Title: Chemo-Biological Upcycling of Poly(ethylene terephthalate) to Multifunctional Coating Materials[ME1]
Authors: Hee Taek Kim, Mi Hee Ryu,Ye Jean Jung, Sooyoung Lim, Hye Min Song, Jeyoung Park, Sung Yeon Hwang, Hoe-Suk Lee, Young Joo Yeon,
Bong Hyun Sung,Uwe T. Bornscheuer, Si Jae Park, Jeong Chan Joo, and Dongyeop X. Oh
Journal: ChemSusChem
Year: 2021
https://doi.org/10.1002/cssc.202100909
Featured image from Pixabay free-use image collection.
Plastics are ubiquitous in packaging, consumer products, and industrial processes. Since they were designed to stand up to a wide range of conditions, plastics are often hard to break down once they are thrown away. Because of this, relatively little of the plastics we use are ultimately recycled because of the processes used for recycling are often not economical.
Recently, researchers from South Korea published a method to degrade Polyethylene terephthalate (PET) and reform it into potentially valuable anti-microbial coatings. Polyethylene terephthalate, shown in Figure 1, is a polymer connected by ester groups. These ester groups have traditionally been cleaved by chemical processes, but the process requires high temperature and pressure and tends to result in a mixture of different side products including Bis(2-Hydroxyethyl) terephthalate (BHET), 2-Hydroxyethyl terephthalic acid (MHET), and terephthalic acid (TPA) (Figure 1). TPA can be chemically modified to form valuable chemicals, but the complex mix of products necessitates complicated and expensive purification steps.
Figure 1: The polymer PET can be broken down into monomers BHET, MHET, and TPA, shown here, by cleavage of the ester bonds. Images used under creative commons license thanks to Wikimedia users Schippmeister (PET), Dschanz (BHET), Smokefoot (MHET), and Jynto (TPA)

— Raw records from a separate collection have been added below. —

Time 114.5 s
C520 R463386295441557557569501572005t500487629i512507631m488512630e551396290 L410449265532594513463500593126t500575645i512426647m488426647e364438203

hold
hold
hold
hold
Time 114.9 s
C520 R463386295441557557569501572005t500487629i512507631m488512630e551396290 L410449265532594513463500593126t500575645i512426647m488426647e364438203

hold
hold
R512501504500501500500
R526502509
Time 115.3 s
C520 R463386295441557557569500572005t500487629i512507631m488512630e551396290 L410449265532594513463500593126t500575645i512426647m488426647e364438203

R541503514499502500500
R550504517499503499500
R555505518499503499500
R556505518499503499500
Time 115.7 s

As an alternative to chemical decomposition, a variety of researchers have suggested using microbes with enzymes capable of breaking down the PET polymer. While this process requires much gentler conditions that chemical degradation it often still results in a mixture of byproducts. In this paper, the researchers propose the chemical degradation of PET to BHET using an environment that is suitable for the later addition of bacteria. The bacteria can then use its proteins to convert the BHET to TPA and later TPA into catechol (Figure 2), a chemical that can be used to help form coatings of organic and inorganic materials.
Figure 2: Catechol can be formed from TPA using genetically modified E. coli . Catechol is useful in a variety of coatings.

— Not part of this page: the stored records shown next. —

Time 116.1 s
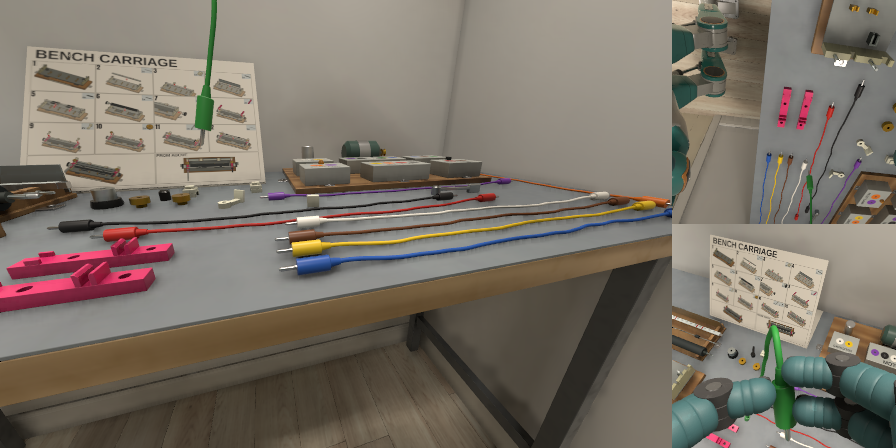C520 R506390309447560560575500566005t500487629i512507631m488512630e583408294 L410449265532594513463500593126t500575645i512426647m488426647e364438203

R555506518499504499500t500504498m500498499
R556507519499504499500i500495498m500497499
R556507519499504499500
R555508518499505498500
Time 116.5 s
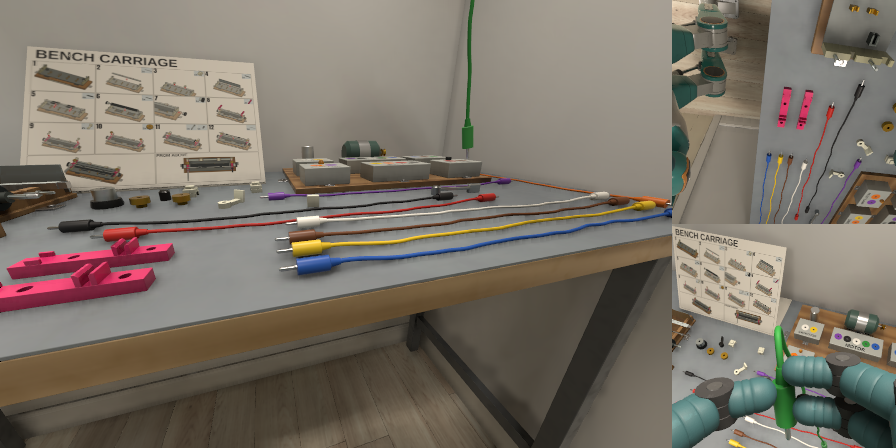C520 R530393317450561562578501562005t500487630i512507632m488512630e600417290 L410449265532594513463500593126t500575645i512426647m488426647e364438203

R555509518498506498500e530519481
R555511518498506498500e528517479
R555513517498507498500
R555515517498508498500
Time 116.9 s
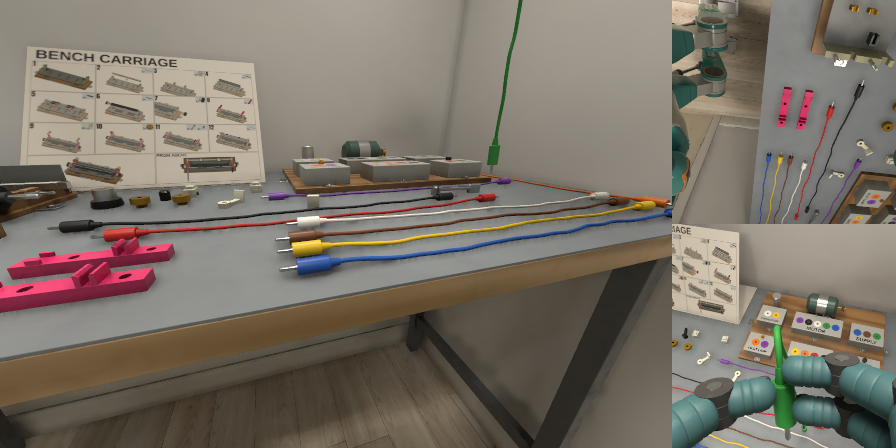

The researchers used a enzyme called Bacillus subtilis esterase (Bs2Est) to convert the BHET to TPA. They tested this enzyme in both a crude mixture of the byproducts of PET chemical decomposition, which included a mix of BHET, MHET, TPA, and short chains of repeating BHET units (oligomers), a partially purified mix of only BHET, MHET, and TPA, and a fully purified mix of BHET only. The researchers measured the evolution of BHET to TPA using infrared and carbon NMR spectroscopy (Figure 3). It was found that a slight amount of excess TPA was formed in the mixtures because the enzyme was able to degrade some of the non-BHET products in the mixture .
Figure 3: When exposed to Bacillus subtilis esterase, BHET is first converted to MHET and then TPA. Solutions with a mix of starting material produced slightly more than 100% yield (represented by the dotted line) because the enzyme was able to degrade oligomers to some degree.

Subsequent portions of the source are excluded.